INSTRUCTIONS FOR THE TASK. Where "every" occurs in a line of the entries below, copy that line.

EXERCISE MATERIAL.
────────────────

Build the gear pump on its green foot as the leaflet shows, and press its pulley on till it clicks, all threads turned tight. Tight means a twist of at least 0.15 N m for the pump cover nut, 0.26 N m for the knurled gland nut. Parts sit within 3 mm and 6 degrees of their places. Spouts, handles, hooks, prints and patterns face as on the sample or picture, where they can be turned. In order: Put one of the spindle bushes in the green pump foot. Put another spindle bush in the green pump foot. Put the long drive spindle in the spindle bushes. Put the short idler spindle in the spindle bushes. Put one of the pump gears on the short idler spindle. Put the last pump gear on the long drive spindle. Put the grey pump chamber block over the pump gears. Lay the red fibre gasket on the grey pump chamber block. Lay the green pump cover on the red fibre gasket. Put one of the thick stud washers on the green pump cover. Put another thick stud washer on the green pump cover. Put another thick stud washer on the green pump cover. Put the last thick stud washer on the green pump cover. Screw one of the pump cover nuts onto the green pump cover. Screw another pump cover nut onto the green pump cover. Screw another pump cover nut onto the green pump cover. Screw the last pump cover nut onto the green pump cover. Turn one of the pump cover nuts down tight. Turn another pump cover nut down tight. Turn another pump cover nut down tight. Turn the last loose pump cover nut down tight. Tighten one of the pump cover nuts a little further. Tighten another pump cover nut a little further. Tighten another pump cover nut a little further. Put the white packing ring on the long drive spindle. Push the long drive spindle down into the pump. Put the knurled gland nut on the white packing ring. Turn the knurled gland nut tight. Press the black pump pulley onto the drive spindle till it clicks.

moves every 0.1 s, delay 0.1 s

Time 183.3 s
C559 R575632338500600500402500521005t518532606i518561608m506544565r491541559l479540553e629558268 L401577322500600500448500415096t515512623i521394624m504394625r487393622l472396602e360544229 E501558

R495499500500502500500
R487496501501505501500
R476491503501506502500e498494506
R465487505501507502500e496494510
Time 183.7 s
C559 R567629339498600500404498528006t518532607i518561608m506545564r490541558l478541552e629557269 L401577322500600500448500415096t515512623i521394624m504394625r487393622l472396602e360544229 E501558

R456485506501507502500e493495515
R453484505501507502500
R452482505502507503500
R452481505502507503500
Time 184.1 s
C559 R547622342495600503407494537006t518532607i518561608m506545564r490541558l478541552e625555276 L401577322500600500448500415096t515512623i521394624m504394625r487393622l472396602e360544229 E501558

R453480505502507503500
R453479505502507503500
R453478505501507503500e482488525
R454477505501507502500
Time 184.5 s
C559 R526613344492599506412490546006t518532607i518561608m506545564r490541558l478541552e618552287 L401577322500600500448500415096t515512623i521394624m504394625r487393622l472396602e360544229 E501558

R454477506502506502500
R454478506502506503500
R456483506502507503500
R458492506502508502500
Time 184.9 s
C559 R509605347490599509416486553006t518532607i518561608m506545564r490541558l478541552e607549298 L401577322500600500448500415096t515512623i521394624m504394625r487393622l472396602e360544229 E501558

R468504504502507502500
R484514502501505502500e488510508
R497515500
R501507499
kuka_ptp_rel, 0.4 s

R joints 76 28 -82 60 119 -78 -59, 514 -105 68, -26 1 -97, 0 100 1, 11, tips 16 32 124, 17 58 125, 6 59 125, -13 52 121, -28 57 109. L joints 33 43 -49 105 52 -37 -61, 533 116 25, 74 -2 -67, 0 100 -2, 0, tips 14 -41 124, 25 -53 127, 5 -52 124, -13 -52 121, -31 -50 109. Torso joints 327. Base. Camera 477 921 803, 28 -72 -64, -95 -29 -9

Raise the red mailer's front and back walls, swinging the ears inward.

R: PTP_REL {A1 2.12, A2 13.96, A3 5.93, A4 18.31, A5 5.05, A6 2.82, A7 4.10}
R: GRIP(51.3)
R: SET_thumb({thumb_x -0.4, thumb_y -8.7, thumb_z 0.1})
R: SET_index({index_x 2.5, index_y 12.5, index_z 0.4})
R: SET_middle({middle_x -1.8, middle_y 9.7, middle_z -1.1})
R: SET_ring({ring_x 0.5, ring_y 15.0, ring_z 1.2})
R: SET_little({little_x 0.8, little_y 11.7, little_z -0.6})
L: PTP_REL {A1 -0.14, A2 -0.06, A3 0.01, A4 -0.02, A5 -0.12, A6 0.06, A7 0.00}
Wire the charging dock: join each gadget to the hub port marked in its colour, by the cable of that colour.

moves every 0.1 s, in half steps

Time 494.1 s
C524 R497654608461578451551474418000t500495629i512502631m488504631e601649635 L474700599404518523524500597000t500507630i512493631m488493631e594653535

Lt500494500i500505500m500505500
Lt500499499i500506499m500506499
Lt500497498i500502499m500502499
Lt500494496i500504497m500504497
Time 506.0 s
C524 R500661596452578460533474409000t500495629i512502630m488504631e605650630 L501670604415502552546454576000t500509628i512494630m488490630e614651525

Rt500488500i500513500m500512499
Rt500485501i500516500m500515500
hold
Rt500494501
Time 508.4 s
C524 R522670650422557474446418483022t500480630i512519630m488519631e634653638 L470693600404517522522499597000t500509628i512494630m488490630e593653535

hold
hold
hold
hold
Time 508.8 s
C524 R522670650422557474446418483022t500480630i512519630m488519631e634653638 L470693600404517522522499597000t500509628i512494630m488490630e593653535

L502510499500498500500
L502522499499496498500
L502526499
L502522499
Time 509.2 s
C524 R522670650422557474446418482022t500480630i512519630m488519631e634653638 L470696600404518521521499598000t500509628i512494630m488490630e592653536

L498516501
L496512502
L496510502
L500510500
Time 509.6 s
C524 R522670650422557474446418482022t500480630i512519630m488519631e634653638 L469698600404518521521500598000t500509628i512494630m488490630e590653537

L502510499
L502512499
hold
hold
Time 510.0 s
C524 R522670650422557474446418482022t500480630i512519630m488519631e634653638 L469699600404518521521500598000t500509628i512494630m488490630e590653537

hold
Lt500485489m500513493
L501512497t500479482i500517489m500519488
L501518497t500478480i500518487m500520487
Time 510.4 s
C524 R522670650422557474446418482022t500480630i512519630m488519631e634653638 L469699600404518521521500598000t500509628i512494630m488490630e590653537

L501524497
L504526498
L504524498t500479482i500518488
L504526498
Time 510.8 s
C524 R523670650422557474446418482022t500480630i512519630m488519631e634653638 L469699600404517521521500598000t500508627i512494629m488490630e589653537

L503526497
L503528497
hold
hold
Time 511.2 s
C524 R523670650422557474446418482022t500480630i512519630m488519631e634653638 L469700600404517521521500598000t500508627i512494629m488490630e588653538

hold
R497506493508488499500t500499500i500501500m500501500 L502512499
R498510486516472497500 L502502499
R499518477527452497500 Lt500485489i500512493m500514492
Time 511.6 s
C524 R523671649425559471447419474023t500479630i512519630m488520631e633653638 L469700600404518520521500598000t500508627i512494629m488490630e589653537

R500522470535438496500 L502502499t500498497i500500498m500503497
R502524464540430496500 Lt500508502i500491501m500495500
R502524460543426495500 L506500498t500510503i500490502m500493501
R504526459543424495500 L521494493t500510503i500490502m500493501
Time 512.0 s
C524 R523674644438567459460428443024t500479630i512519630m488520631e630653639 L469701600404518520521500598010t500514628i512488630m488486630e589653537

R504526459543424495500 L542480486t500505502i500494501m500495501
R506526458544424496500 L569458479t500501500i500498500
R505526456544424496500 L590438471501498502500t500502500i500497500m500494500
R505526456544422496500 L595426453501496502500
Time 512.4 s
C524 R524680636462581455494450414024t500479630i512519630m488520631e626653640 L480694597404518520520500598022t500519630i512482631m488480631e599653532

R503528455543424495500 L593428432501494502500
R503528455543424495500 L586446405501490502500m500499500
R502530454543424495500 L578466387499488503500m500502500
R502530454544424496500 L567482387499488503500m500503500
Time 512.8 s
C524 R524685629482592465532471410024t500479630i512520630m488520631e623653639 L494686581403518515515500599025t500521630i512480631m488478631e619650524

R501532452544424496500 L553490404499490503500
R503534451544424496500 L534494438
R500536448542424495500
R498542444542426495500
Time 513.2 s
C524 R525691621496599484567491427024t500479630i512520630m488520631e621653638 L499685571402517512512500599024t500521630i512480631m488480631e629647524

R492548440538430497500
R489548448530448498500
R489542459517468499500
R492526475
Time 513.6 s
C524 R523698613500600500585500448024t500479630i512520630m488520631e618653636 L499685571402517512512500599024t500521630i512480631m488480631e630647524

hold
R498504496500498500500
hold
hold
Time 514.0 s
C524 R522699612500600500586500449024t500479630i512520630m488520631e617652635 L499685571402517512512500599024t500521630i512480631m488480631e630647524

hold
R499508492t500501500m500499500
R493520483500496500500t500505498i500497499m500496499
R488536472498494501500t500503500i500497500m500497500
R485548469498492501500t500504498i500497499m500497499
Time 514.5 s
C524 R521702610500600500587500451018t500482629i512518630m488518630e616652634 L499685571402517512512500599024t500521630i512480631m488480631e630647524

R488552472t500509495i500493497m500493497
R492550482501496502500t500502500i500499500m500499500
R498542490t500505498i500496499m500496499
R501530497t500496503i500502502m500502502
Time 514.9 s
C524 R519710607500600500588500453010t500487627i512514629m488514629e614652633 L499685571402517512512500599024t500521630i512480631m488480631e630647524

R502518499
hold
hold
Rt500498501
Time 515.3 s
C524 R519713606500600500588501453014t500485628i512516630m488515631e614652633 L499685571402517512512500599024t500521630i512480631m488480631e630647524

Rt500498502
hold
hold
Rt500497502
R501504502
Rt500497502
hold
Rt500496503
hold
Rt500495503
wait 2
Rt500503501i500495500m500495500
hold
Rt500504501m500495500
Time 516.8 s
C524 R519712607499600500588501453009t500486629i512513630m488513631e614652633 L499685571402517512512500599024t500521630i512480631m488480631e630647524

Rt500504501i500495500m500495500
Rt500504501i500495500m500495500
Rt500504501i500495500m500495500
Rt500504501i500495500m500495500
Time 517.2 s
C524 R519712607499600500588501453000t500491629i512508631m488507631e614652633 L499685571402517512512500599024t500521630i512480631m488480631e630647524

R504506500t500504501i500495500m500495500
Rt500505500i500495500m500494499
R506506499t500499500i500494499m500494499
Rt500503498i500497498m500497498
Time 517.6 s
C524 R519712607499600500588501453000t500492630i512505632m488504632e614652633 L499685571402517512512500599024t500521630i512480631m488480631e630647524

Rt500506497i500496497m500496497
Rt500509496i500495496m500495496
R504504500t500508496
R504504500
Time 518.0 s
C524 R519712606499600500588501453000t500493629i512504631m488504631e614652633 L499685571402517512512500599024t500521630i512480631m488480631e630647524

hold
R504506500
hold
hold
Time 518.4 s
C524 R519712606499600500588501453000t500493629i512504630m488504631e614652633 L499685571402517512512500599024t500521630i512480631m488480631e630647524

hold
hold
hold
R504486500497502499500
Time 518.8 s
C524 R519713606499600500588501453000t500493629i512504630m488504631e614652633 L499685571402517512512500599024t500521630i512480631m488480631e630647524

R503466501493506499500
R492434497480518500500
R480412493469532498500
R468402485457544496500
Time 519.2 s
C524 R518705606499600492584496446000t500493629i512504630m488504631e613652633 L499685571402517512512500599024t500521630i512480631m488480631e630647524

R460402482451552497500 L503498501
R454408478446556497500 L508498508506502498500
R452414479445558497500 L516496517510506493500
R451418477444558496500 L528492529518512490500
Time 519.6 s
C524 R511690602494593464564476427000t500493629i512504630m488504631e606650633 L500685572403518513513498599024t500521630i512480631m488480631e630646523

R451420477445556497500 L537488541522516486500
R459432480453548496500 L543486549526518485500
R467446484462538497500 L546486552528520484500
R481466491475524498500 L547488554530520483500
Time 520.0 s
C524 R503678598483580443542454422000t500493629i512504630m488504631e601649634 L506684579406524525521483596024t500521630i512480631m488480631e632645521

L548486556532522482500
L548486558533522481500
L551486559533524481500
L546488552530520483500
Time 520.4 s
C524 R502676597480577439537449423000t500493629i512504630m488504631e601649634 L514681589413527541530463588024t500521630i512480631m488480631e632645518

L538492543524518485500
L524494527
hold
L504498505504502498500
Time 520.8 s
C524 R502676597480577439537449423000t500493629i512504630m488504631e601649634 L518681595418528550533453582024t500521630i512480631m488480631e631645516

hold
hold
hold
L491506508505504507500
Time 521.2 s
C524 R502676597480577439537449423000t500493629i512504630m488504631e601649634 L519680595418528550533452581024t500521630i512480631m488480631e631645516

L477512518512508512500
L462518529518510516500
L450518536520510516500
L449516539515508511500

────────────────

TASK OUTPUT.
moves every 0.1 s, delay 0.1 s
moves every 0.1 s, in half steps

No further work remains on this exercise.